I’ve always thought that when a patient is admitted to the hospital, they’re really being discharged from their community. There are many times when bringing a patient into that artificial environment is absolutely the right course of action. But the health care system has to realize that acute care is not the only course of action, and in many case – especially in regards to care for chronic conditions – there are safer, cheaper, better options in providing health care at home.
I have many personal anecdotes of issues in the home that confounded care, and yet there isn’t an imaging device or lab test that can accomplish what a visit to the patient’s home can.
Thanks for this post. I’m a geriatrician and I do housecalls as part of my direct-pay consultation practice.
I do think there is a lot of potential to combine housecalls with remote care, so we can be both high touch and high tech. For instance, I manage a lot of the follow-up by phone, and could do even more if caregivers in the home could collect data electronically. (Most still prefer to write in notebooks however!)
Also, although I’m not sure I want to be using smartphone devices in the actual exam room, they have a lot of potential to facilitate care when providers go into people’s homes.
As my elderly mom has become more debilitated by age and chronic disease, she was just unable to go out to an office, sit in the waiting room and then wait in an exam room for a harried physician to see her. I was lucky enough to find an internal medicine doc who makes house calls. Now, she waits at her home. The doctor sets a two hour window for his visit. On his first visit, I waited with her and found the visit and exam to be unhurried and complete with black bag and stethescope. Now, the doc just emails me a report when he comes for his periodic visits.

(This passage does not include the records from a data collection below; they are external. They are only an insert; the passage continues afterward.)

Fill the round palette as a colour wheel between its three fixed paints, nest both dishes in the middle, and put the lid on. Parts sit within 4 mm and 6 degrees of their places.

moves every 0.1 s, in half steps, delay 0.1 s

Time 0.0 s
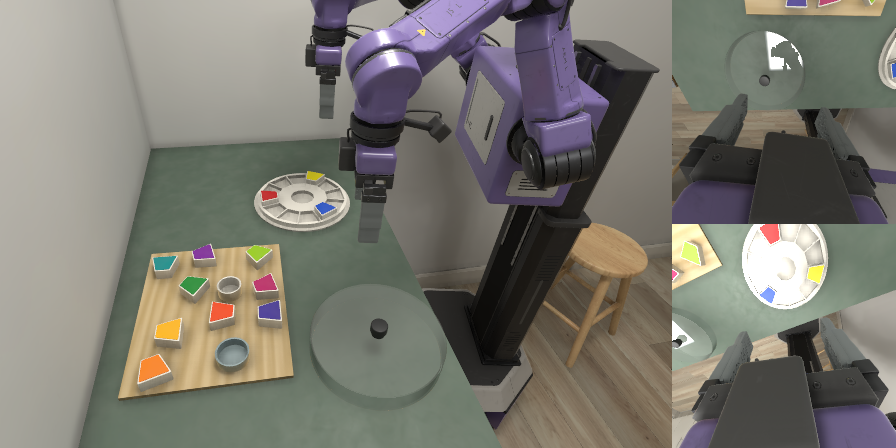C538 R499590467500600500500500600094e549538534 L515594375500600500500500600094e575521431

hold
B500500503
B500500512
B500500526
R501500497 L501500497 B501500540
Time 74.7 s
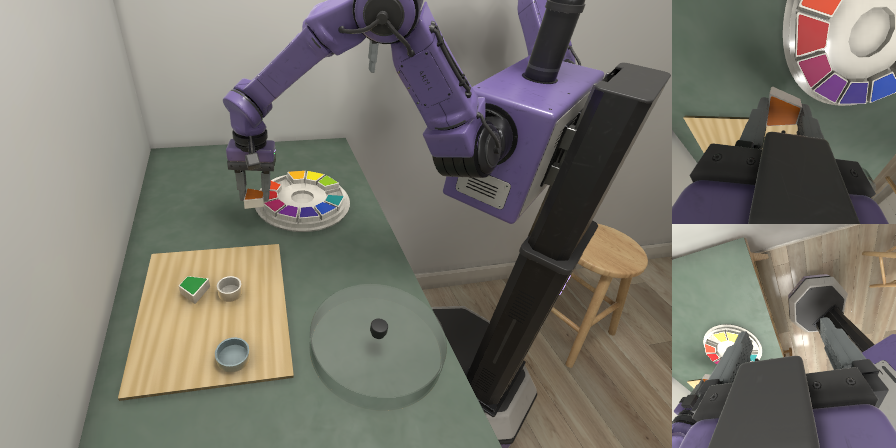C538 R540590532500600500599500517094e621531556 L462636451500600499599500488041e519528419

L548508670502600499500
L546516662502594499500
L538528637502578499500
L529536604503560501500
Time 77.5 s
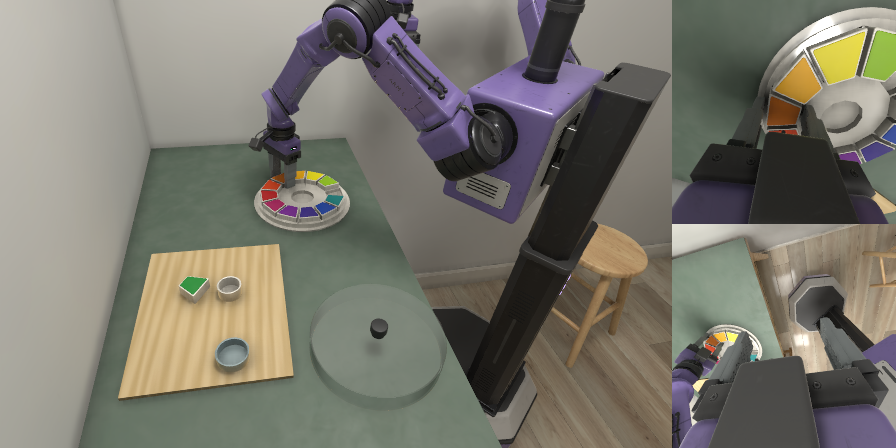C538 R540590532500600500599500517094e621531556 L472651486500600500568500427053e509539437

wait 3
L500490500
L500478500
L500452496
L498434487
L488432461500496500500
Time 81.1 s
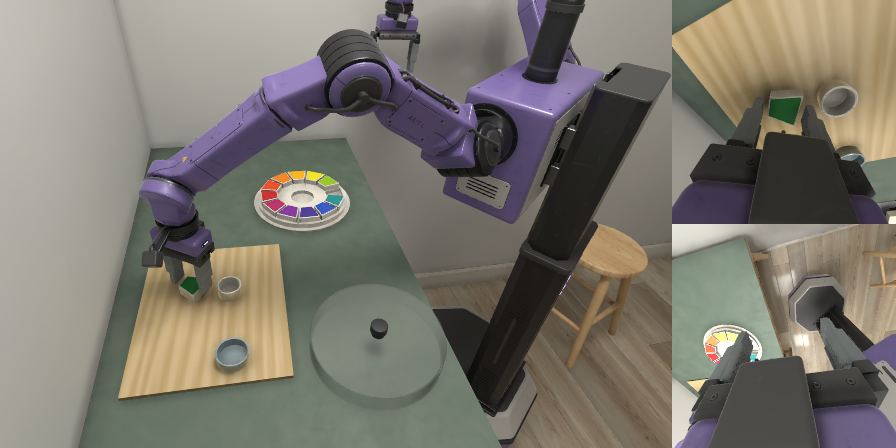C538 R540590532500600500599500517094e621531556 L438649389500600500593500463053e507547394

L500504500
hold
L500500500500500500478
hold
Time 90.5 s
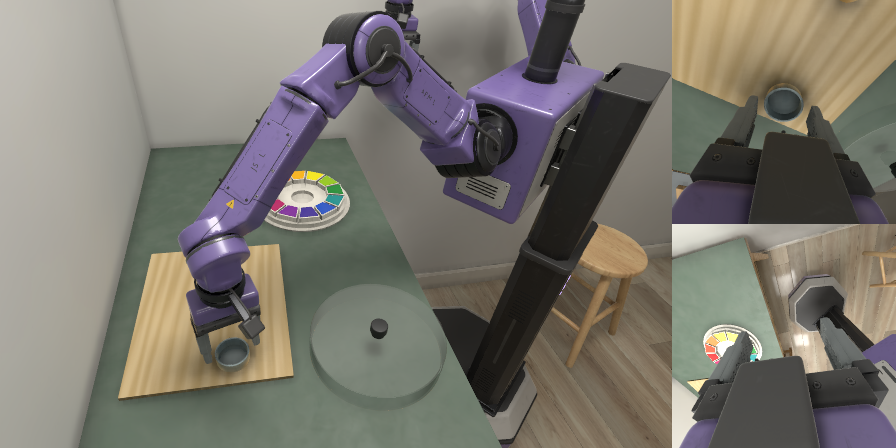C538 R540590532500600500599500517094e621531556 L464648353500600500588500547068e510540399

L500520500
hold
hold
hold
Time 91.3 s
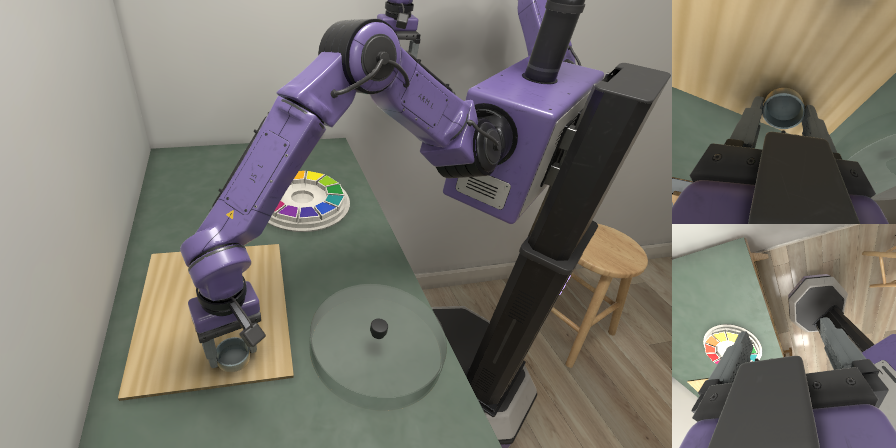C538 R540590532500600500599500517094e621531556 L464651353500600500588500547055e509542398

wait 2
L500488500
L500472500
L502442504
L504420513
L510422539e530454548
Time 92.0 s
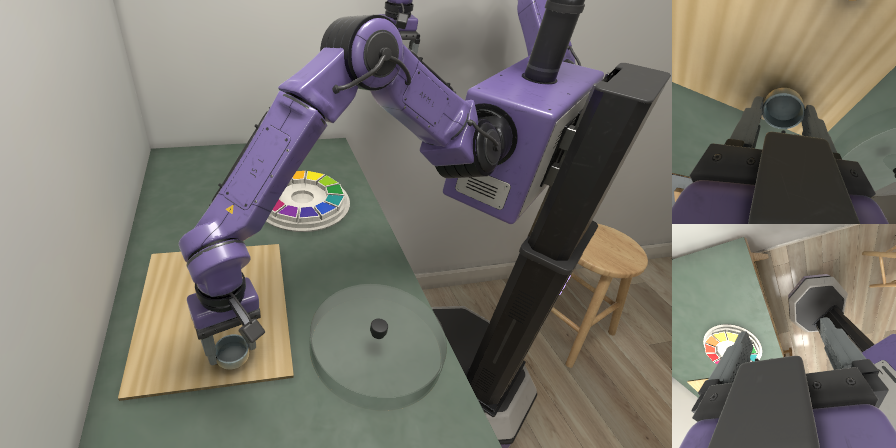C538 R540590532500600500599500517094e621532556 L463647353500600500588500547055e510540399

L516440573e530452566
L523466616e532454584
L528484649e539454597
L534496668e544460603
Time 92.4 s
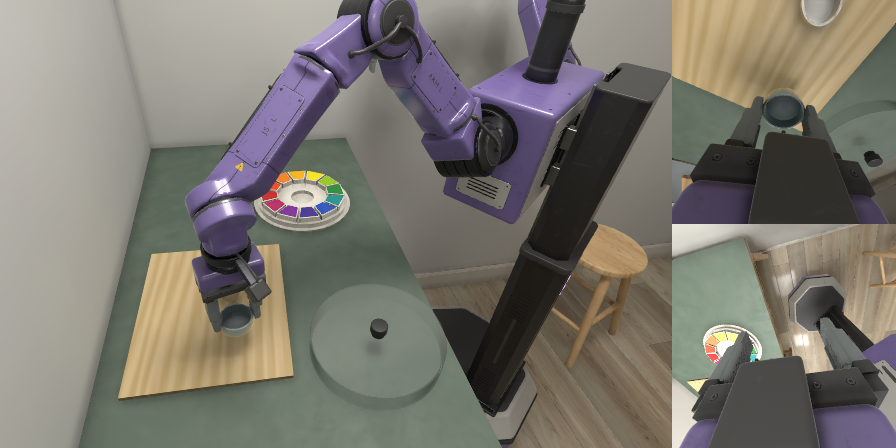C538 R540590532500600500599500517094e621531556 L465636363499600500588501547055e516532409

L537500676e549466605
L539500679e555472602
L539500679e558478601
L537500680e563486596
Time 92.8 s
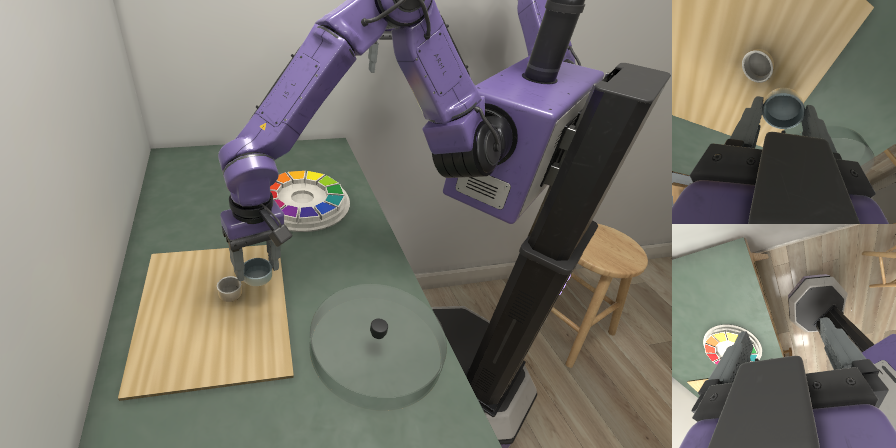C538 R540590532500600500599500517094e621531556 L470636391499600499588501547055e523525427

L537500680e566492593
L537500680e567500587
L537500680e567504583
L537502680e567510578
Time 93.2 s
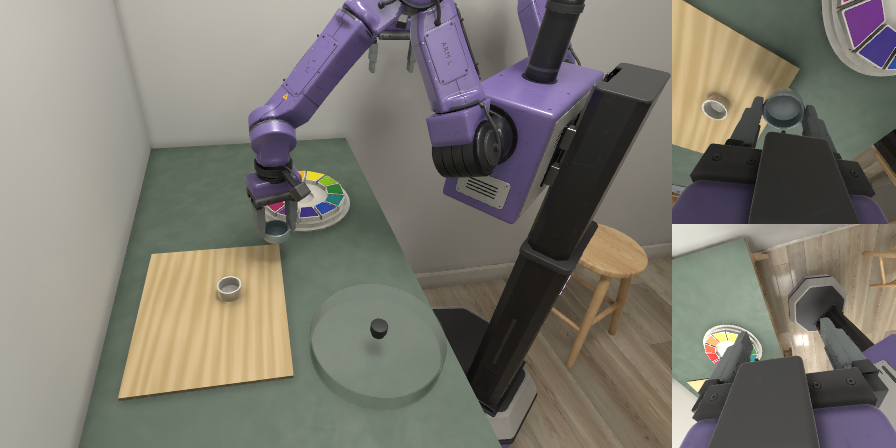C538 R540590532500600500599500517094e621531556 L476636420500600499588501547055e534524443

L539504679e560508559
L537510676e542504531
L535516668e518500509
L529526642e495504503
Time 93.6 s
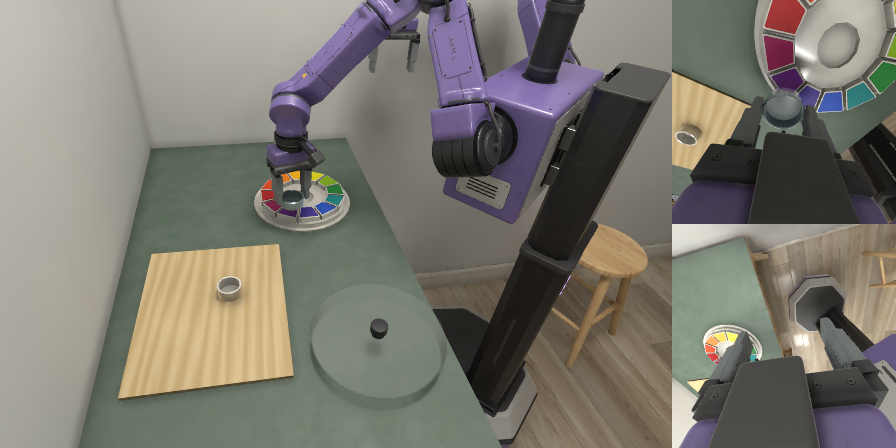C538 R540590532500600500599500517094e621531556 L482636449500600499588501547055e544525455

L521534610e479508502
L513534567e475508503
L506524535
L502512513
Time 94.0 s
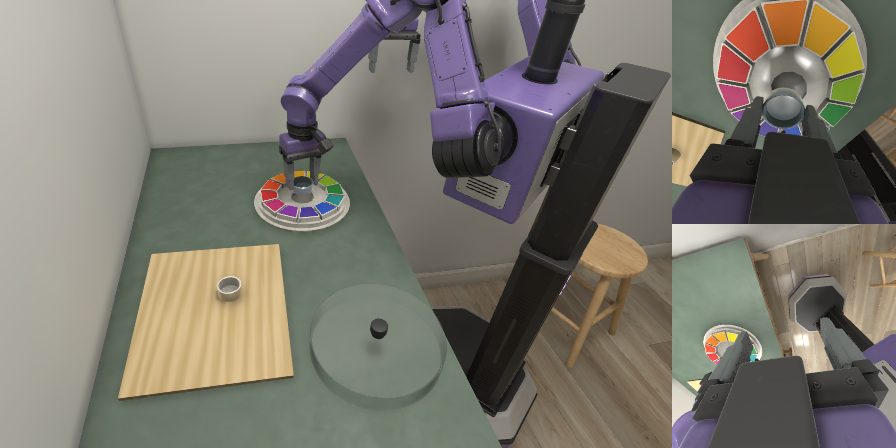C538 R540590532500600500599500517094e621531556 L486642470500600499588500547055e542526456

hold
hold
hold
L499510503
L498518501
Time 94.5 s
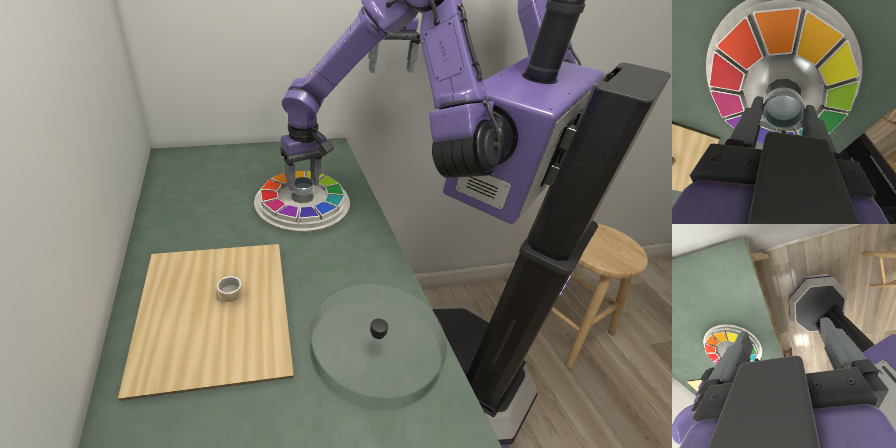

It’s been a blessing. Back to the future.
This IS a wonderful post. And yes, house calls are low-tech but there was nothing like seeing a doctor walk into your home with the doctor’s bag with its stethoscope and various sundry instruments and bottles and that persona of wanting to be there and help you get better. Whether that was a fact and reality is something else, but you felt like help was there for you.
High-tech procedures and therapies, ICUs, specialties, sub-specialties, hospitalists, medicalization — these things are good. They are very good at saving lives but there’s a drawback, the depersonalization and dehumanization of a person who happens to be a patient.
And yes, everything is done to get folks home as soon as possible but the support system often isn’t there. Home care is more than going home; it’s offering some sort of help for those depleted and with chronic illnesses and for the caregivers who are caring.
Wonderful post. I especially like your point about different kinds of providers coordinating out-patient care. Critically, the first days after discharge from a hospitalization. That is one of the most vulnerable times.
Unfortunately, house calls are low-tech. The medical world gets much more excited about taking an elderly mans prostate out with a robot than providing the support he needs after the robot is done with him.